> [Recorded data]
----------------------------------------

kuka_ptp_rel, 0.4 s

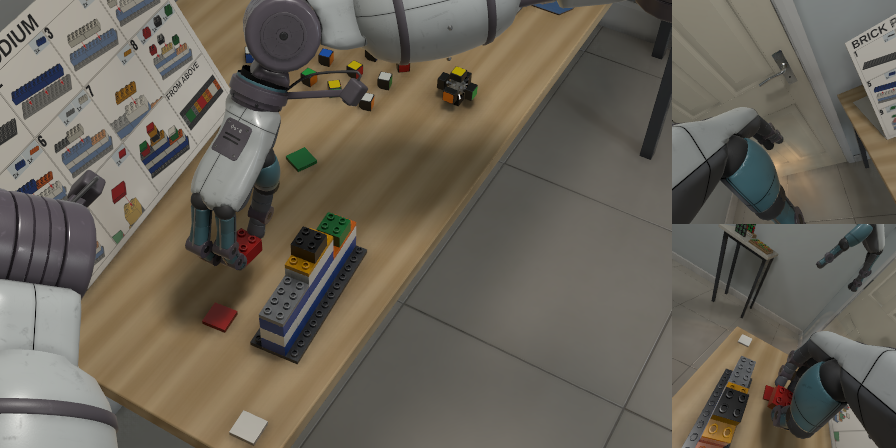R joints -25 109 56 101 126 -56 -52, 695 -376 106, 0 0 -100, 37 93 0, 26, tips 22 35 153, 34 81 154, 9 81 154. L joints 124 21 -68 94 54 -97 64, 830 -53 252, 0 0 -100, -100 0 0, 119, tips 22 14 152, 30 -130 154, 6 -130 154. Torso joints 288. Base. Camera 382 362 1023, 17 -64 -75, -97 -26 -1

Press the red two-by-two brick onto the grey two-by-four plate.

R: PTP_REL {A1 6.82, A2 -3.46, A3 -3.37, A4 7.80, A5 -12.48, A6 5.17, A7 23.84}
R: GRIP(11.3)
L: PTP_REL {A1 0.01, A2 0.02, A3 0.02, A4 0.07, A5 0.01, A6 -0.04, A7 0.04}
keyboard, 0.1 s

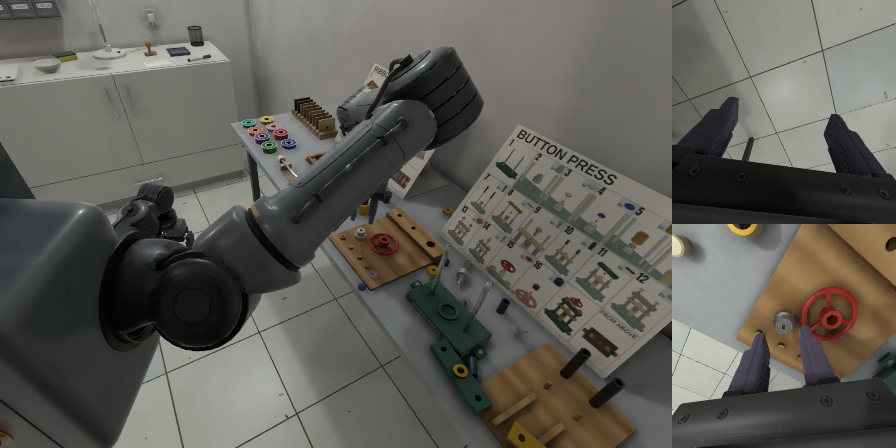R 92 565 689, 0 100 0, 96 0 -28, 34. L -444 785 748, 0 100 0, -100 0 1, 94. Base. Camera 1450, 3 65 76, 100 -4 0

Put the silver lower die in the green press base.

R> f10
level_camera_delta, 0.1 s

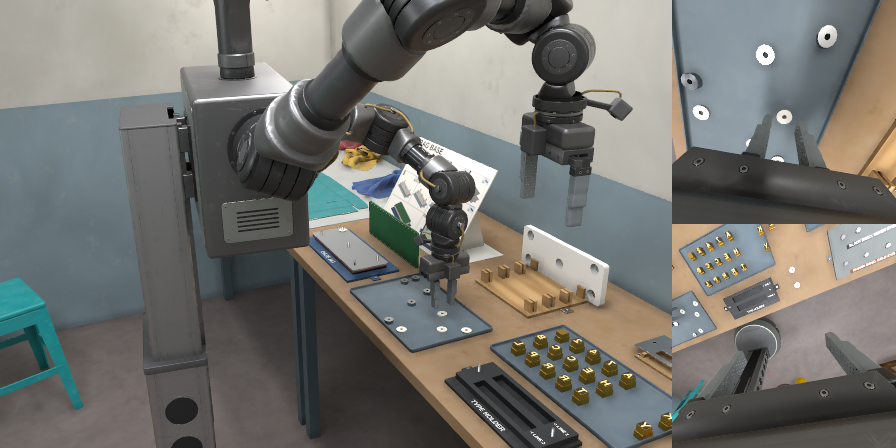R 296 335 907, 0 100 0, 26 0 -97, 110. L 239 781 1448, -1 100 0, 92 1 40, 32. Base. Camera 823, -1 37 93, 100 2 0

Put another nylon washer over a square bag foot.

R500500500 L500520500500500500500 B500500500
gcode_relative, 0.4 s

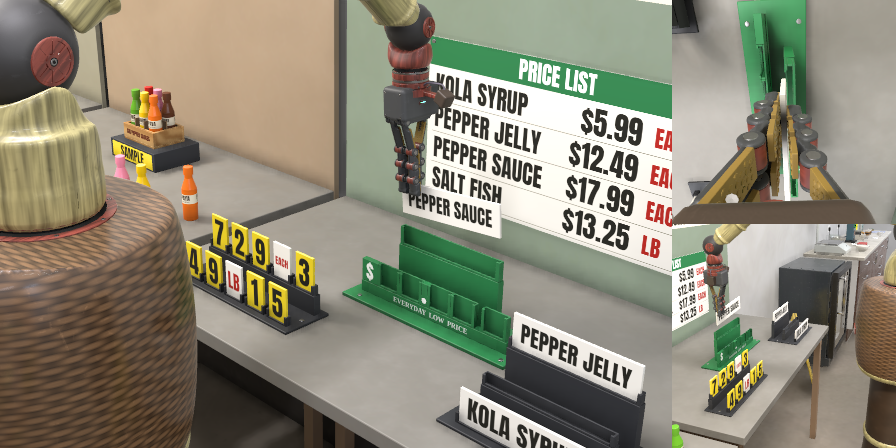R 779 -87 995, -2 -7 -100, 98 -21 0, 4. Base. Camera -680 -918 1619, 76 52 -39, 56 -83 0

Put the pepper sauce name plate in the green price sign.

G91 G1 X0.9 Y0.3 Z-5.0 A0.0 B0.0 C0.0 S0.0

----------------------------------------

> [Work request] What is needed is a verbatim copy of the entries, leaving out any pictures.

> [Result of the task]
kuka_ptp_rel, 0.4 s

R joints -25 109 56 101 126 -56 -52, 695 -376 106, 0 0 -100, 37 93 0, 26, tips 22 35 153, 34 81 154, 9 81 154. L joints 124 21 -68 94 54 -97 64, 830 -53 252, 0 0 -100, -100 0 0, 119, tips 22 14 152, 30 -130 154, 6 -130 154. Torso joints 288. Base. Camera 382 362 1023, 17 -64 -75, -97 -26 -1

Press the red two-by-two brick onto the grey two-by-four plate.

R: PTP_REL {A1 6.82, A2 -3.46, A3 -3.37, A4 7.80, A5 -12.48, A6 5.17, A7 23.84}
R: GRIP(11.3)
L: PTP_REL {A1 0.01, A2 0.02, A3 0.02, A4 0.07, A5 0.01, A6 -0.04, A7 0.04}
keyboard, 0.1 s

R 92 565 689, 0 100 0, 96 0 -28, 34. L -444 785 748, 0 100 0, -100 0 1, 94. Base. Camera 1450, 3 65 76, 100 -4 0

Put the silver lower die in the green press base.

R> f10
level_camera_delta, 0.1 s

R 296 335 907, 0 100 0, 26 0 -97, 110. L 239 781 1448, -1 100 0, 92 1 40, 32. Base. Camera 823, -1 37 93, 100 2 0

Put another nylon washer over a square bag foot.

R500500500 L500520500500500500500 B500500500
gcode_relative, 0.4 s

R 779 -87 995, -2 -7 -100, 98 -21 0, 4. Base. Camera -680 -918 1619, 76 52 -39, 56 -83 0

Put the pepper sauce name plate in the green price sign.

G91 G1 X0.9 Y0.3 Z-5.0 A0.0 B0.0 C0.0 S0.0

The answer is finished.